I have a problem with my javascript. First of all here is my code partitions:
<select class="inputTxt" style="width: 120px;" id="yearCombo" name="yearCombo">
<option value="0">2013</option>
<option value="1">2012</option>
<option value="2">2011</option>
</select>
function searchClicked() {
var operationField = document.getElementById("<%=FeedbackReportCtrl.PARAM_OPERATION%>");
operationField.value = "<%=FeedbackReportCtrl.OPERATION_SEARCH%>";
var yearFilter = document.getElementById("<%=FeedbackReportCtrl.PARAM_YEARFILTER%>");
yearFilter.value = document.getElementById("yearCombo").options[document.getElementById("yearCombo").selectedIndex].text;
var mainForm = document.getElementById("main");
mainForm.submit();
}
Here what goes wrong is the following;
For example, when I choose the year 2011 from the combo box and then hit the search button, it brings me the desired results;however, the selected index of the box returns back to 2013. How can I sustain my selection after search function?
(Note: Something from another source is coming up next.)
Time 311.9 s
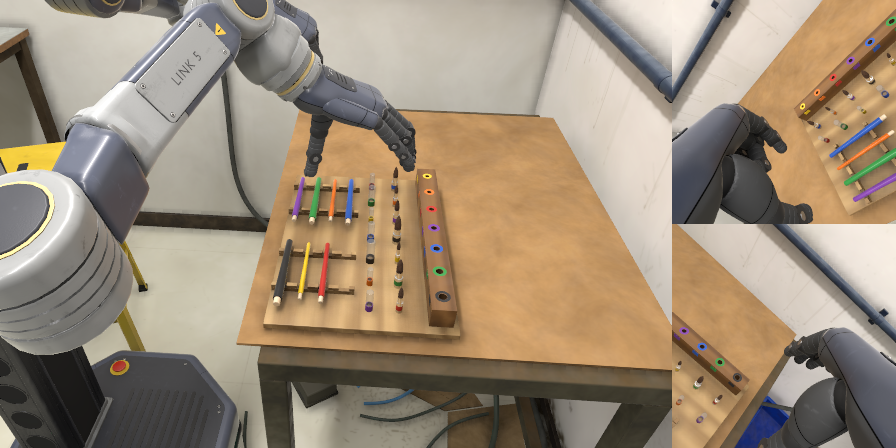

The issue you have isn't a javascript one. When you submit a form you refresh the whole page, removing any client-side (user or javascript) adjustments to it.
It should be set by the php/java that is generating the page you post your form to, to set a selected="selected" or relevant, based on the value you just posted.
In php this would be
if($_POST['year'] == '2013') echo ' selected="selected"';
In java or jsp there are similar ways of doing this. Javascript itself could do the same probably.
Submitting the form refreshes the page (unless done via AJAX), thus returning to the default selected value, i.e the first one.
To overcome this you need to send along with the form the chosen year - assuming that you are self-submitting - and explicitly mark this year as the selected option.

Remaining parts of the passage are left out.